I got here at 10. I’ve been waiting in line at the front desk. Happy to keep waiting if that’s the protocol but wanted you to know I’m here.



Nothing popped up on his side—no ellipses bubbles, no message. She waited two minutes, then checked her phone again. Still, nothing. She looked down at her cowboy boots and felt a self-conscious flush come over her cheeks.

“Ah-know,” came a muffled voice over the intercom. “Ah-know to the window.”

Cat looked up and made eye contact with the officer monitoring the line. She raised her hand meekly; he pointed to a bulletproof window on the side, where another officer leaned over and hit a buzzer. “Go through the door to my left and then stop.”

She obeyed. He met her on the other side and gave her handbag a cursory glance before waving her through another set of doors. “Sit on that bench. Someone will be with you in a moment.”

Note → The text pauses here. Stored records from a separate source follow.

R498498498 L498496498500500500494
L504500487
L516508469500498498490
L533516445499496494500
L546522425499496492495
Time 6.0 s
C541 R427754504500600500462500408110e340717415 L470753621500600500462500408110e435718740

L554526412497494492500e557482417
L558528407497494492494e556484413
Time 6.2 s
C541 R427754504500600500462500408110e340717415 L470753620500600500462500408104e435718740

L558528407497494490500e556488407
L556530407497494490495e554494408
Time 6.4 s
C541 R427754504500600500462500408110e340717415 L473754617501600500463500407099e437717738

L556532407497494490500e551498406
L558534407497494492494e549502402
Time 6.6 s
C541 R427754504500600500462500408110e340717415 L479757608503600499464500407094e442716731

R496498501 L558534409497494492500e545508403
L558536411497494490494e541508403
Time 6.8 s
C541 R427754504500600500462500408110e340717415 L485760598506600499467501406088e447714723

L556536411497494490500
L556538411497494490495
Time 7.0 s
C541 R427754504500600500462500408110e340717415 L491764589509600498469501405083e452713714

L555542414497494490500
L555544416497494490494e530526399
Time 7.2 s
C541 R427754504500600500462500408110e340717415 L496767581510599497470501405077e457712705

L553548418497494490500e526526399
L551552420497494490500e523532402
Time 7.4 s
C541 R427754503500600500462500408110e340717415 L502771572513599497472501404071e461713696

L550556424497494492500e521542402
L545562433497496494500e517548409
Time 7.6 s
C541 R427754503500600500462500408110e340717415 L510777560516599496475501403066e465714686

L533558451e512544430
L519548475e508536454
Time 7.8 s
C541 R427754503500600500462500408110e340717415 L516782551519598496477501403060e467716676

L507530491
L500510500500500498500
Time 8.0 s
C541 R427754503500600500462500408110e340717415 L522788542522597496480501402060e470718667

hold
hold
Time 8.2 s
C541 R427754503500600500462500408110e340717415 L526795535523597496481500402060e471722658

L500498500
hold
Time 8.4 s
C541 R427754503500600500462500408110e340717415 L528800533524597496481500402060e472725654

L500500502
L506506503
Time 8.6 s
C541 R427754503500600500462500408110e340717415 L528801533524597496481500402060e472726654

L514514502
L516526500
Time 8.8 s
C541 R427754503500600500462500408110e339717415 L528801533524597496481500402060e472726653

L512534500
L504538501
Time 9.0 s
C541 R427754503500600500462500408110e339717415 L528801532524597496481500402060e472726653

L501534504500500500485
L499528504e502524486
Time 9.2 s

She nodded and sat, gathering her dress around her. Emboldened this morning by adrenaline and endorphins, she’d decided on an eggplant-toned silk and linen dress from last season’s Phoebe collection that evoked Xena, Warrior Princess. The halter neckline dipped in an exaggerated curve, displaying a keyhole of flesh around her left rib, where she’d pasted a small strip of gold leaf; the open back was broken up by heavy silk tassels hanging from the strap around her neck. A rose-gold men’s watch was her only jewelry. Her hair, brushed straight, hung in a black curtain across her pale shoulders, and her repainted nails—still filed into points—matched her matte tangerine lipstick.

She sure didn’t feel like Xena now. When Hutton opened the door and stared at her dispassionately, motioning for her to stand up and follow him without so much as a hello, she wished she’d worn a burka.